第58話 会計検査院検査を終えて

 
11月8日午後に会計検査院検査を終えた。これで群馬県、税務署、労働基準監督署を含めあらかたの行政官庁の現地検査を終えた。今回はこの4つの官庁の検査を比較しようと思う。私の独断と偏見で4つの官庁の検査をまとめてみた。

  群馬県  税務署  労働基準監督署  会計検査院 
 検査を受ける法的根拠 社会福祉法56条、70条
老人福祉法18条
介護保険法24条
国税通則法34条の6第3項  労働基準法101条
労働安全衛生法91条
 
会計検査院法22条 
 目的 上記法令に則って運営しているか 所得税等税金を法令どおり納めているか  労働者を法令どおり処遇しているか  国や地方公共団体からのお金をきちんと目的に沿って使っているか。 
 提出資料 A4版116枚
 決算書類
なし  なし A4版8枚 
 回数 原則年1回 随時 随時 随時
 検査官の人数 3名 2名  1名 1名他に群馬県役人3名
 検査内容 上記提出資料に基づき検査 会計元帳をすべて閲覧 雇用契約書、就業規則、賃金明細書、36協定、タイムカード、残業申請書、健康診断実施結果等に基づき検査 上記提出資料に基づき検査
 感想(一言で) 事前提出資料づくりが大変  所得税をごまかしているという先入観で検査されている  労働者保護のための検査  補助金の使い道に限って検査

  以上4つの官庁の検査を比較してみた。感想を詳しく述べてみたいと思う。
  当施設は社会福祉法人が運営している。社会福祉法人は、日本国憲法第25条2項で国に義務化されている社会福祉の向上及び増進を国に替わって行っている法人である。また同法89条に規定されている条文の逆解説で、公の支配に属して公金その他の公の財産を授受している。

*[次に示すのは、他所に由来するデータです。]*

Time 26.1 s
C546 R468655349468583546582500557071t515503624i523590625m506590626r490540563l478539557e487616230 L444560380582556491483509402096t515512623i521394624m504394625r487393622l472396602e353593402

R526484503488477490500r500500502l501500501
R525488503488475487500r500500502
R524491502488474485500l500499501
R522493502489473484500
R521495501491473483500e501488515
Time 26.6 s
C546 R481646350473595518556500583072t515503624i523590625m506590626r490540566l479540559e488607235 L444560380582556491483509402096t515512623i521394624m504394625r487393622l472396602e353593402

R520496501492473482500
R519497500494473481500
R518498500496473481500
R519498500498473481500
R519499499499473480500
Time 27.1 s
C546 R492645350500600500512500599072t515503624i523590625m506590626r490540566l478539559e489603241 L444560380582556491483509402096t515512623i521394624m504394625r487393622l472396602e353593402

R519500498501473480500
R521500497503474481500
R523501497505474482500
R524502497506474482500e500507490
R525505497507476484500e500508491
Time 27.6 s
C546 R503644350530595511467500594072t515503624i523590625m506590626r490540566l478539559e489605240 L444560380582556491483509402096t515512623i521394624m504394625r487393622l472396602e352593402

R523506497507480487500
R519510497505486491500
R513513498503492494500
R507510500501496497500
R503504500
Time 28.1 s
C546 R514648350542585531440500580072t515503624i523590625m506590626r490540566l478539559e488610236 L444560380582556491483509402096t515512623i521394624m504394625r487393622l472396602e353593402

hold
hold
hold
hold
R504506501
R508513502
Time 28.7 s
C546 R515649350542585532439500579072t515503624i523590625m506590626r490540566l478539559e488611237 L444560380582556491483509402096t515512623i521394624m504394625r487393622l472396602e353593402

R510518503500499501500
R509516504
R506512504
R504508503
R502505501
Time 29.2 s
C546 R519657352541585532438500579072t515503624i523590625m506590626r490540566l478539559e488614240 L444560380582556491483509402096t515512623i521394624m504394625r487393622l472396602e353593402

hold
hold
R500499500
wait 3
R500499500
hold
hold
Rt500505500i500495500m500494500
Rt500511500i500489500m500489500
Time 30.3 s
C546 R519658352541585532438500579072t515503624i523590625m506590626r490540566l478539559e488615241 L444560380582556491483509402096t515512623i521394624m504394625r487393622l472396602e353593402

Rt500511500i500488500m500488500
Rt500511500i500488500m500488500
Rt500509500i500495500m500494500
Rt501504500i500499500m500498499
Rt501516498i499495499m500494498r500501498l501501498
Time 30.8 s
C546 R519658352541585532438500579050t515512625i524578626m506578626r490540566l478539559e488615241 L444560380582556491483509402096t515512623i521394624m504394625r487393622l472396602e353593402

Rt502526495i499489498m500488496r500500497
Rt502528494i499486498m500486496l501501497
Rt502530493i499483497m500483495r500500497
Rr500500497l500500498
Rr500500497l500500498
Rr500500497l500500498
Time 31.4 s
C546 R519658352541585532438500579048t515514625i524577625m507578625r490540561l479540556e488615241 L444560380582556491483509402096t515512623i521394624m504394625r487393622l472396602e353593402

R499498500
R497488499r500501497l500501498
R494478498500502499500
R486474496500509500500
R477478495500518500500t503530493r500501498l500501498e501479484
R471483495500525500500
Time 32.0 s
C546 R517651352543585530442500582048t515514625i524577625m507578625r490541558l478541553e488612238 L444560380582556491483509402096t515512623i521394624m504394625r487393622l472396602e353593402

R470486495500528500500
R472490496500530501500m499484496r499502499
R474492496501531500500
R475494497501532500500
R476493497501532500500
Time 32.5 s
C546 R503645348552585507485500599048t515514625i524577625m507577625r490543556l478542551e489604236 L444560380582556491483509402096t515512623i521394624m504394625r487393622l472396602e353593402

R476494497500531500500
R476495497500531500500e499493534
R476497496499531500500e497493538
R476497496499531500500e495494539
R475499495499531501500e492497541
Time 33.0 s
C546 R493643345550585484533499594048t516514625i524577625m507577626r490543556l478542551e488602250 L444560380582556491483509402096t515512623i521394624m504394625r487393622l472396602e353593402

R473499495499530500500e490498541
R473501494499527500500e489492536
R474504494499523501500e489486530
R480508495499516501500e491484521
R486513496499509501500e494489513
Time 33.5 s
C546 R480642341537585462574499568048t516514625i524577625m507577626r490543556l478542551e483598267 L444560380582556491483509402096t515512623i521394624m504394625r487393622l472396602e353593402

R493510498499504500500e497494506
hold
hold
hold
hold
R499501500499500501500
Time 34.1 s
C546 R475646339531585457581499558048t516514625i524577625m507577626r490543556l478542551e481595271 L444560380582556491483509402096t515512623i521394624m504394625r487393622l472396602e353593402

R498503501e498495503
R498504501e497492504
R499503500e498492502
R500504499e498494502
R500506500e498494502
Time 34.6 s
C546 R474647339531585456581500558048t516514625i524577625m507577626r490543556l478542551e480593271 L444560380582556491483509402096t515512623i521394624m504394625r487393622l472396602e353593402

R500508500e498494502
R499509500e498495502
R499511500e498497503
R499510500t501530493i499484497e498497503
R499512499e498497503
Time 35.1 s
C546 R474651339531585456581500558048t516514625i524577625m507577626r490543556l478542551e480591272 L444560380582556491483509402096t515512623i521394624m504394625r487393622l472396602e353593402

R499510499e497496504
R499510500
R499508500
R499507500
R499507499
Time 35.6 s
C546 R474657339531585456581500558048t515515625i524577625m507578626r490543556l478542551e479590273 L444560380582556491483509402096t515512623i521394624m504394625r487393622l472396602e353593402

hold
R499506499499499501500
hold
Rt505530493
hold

公の支配を受けているので群馬県の検査が一番多く多岐に渡るのも仕方ないことである。しかしながら事前提出書類の数が半端ではない。また、当日の検査も細部に渡る(詳しくは施設長の独り言群馬県検査を見て下さい)。当施設は群馬県が検査を担当しており、当施設を運営している社会福祉法人は本部が高崎市にあるが、検査は群馬県が担当し、法人が運営している保育園は高崎市が検査する。誠に複雑な検査態勢である。これは中核市(群馬県では前橋市と高崎市)にある法人や施設は中核市が検査し、中核市以外に所在する法人や施設は群馬県が検査する態勢になっている。また市町村をまたがる施設を運営している法人(当法人は高崎市と伊勢崎市において施設を運営している)は群馬県が検査するためである。平成25年度以降は群馬県の検査権限を市へ委譲し大幅に見直されるとのことである。
 税務署や労働基準監督署検査はどの企業も分け隔て無く受けており、会計検査院の検査は公金を補助金として受け取れば検査を受ける。
 税務署の検査は税金を法令通りに支払っているかを調べる。得た収入の使い道まで詮索はしない。群馬県の検査では使い道まで検査される。憲法に規定されている社会福祉の増進や向上のために使われているかを調べる。当施設は憲法25条に謳われている事業を行っているために法人税など法人諸税は課税されていない。給与や報酬を支払う際に徴収する所得税は源泉徴収義務者としてきちんと納税しているかを調べられる。検査当日は会計元帳を1枚1枚すべて調べられた。当施設でも過去に嘱託医報酬の所得税徴収漏れを指摘され延滞金を加算されて支払った経験がある。
 労働基準監督署の検査は労働基準法や労働安全衛生法に基づく検査のため労働者保護の性格が強い。給与を就業規則通り払っているか。健康診断は年1回行っているか。また夜勤を伴う労働者には半年に1回以上健康診断を行っているか。パート職員の雇用通知書はきちんとできているかなどなど。最近問題になっているのが残業手当の支払いである。払ってない場合は過去2年に遡って支払うよう命令がある。残業手当は普通は25%増しなので使用者側にすると大変な出費になる。今年検査を受けたのは、労働基準監督署内部で24年度は介護業界を集中的に検査することによるものらしい。様々な法人が運営する介護事業所が増えての措置らしい。
 今回あった会計検査院検査は、昨年度までの2年半にわたって国の財源を使った介護職員処遇改善交付金の使徒を把握するための検査であった。このお金を受給している事業所は、おそらく計算をパソコンでしていると思うがそのファイルの提出を求められた。至極当たり前の要求であると思った。これ以外に平成12年度以降の積立金と次期繰越収支差額の提出も求められた。社会福祉法人の内部留保が話題になっているが、これと関係するのかは定かではない。これら以外に平成5年度に当施設が建設された際の経費とその財源の内訳も提出を求められた。普通の法人ならば20年前の書類など廃棄してしまって無いと思うが、当法人は保存しておいたので記入することができた。
 公金を授受して事業を行うということはその使途をしっかりしておき、国会で決められた法律の趣旨に沿って法を守ることが肝要と思う。法の趣旨と行政執行との間で納得がいかない場合は行政不服審査や最後の手段として裁判所の判断を求めることもできる。